Wednesday, March 27, 2013

New York City or Lagos, What Makes a Place 'Vibrant'?


The True Meaning of the V-Word

Steve Sailer, Taki's Magazine
The True Meaning of the V-Word
What do people really mean by the word “vibrant?”
Until the disco era, “vibrant” was used only rarely, mostly in connection with vibrations, literal or metaphorical. A quick search online finds no examples of “vibrant” in the works of George Orwell or John Updike, one in Evelyn Waugh‘s (“that silence vibrant with self-accusation”), and two in Vladimir Nabokov‘s. (Humbert Humbert looks up to a “vibrant sky” through “nervous” rustling branches.)
According to Google’s Ngram, “vibrant” was an occasionally used word from the 1920s into the early 1970s. But then its share of all the words in books roughly quadrupled by the mid-2000s (when a few people finally started to make fun of it).
In 2013, it’s hard to avoid the word. For example, on Monday, President Obama announced, “Immigration makes us stronger—it keeps us vibrant.…”
Lagos (Google Images)

     All very well said. I understand that when Dutch architect Rem Koolhaas looks at a place like Lagos, Nigeria, he sees vibrancy bursting out all over. I'm thinking that real estate and advertising uses of the term might be a tad different, since they will use any buzzword that will likely work, but I think of 'vibrant' as either nonwhite or with a healthy sprinkling of whites, a vibrant rainbow that makes whites forget that the white band of the rainbow is fading out as the dark demographic storm clouds gather. 

     Also like Sailer's point that 'vibrant' has become a placeholder. I think part of the term satisfies something having to do with my particular view of White Man's Disease. For example, if I were a journalist or a novelist, how would I characterize a group of people of another race so that I can be safely polite, complementary or at least inoffensive? 

     It reminds me of when I read even older, pre-1960's, novels and some white character will be surrounded by nonwhites, for example, on a foreign airliner, filled with, say, Indonesians. I always smile, waiting for the nonwhites to invariably be described as "a handsome people." You have to wonder whether, for example, the Chinese or the Arabs feel the need to describe Europeans as handsome, attractive, sex kittens or some such--or their fellow Chinese or Arabs might suspect them of being bad bad BAD! 

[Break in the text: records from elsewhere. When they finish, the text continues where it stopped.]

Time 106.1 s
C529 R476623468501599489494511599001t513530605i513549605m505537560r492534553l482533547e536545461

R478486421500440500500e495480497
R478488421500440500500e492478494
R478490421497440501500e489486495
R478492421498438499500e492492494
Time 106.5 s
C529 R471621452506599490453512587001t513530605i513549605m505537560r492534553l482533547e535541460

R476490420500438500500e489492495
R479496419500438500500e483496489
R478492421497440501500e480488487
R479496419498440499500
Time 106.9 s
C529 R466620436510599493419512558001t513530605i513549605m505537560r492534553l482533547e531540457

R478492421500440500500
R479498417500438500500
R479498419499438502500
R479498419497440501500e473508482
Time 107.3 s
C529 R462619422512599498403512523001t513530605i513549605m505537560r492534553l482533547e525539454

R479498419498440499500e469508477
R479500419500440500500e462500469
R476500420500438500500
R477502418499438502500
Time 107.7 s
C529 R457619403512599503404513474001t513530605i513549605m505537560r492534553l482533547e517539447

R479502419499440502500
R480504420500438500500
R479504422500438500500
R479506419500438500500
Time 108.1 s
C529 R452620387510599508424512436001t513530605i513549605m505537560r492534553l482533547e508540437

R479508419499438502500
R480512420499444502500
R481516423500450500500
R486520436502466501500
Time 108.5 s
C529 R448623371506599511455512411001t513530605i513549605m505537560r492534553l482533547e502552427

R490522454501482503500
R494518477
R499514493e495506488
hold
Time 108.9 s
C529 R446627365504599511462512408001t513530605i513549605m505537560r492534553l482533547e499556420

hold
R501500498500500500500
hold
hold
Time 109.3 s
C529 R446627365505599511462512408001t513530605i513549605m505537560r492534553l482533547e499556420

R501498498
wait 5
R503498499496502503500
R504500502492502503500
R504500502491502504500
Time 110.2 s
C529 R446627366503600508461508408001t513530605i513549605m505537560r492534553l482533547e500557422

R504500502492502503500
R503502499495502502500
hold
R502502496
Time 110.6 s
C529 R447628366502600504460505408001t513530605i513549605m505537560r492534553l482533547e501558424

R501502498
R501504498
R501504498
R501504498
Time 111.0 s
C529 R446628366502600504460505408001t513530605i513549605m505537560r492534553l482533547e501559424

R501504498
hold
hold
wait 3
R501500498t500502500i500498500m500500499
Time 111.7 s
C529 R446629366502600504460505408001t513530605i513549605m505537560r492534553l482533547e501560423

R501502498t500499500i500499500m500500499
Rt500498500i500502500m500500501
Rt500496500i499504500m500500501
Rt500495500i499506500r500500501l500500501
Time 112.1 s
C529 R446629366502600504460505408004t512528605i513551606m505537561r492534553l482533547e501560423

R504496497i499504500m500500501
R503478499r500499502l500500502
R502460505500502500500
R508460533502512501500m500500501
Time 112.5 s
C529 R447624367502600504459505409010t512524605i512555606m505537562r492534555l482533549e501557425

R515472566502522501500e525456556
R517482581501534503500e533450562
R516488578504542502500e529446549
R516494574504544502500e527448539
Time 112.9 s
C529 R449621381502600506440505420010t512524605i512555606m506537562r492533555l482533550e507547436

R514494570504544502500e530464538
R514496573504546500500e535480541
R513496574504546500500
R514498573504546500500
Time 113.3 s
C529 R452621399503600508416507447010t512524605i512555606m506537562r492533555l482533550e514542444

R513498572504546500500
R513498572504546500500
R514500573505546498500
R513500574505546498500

     Maybe it is time to devise a scientific Scale of Vibrancy. Some mostly nonwhite multicultural multiracial neighborhood, with no doubt lots of hustle and bustle, ample street noise, loud music, spicy fragrant foods, colorful apparel and random gruesome danger, maybe in New York City, Philadelphia, Chicago, Austin, LA or San Francisco, might achieve a respectable 4. Skipping up the scale, a vibrant location to die for would be Lagos, a lofty 8. From what I recently read over at American Renascence, parts of Liberia, like those violently overseen/caringly ministered to by General/Preacher Butt Naked, might achieve a breathtaking 9. Whereas Hell proper would remain a solid 10, the gold standard of vibrancy.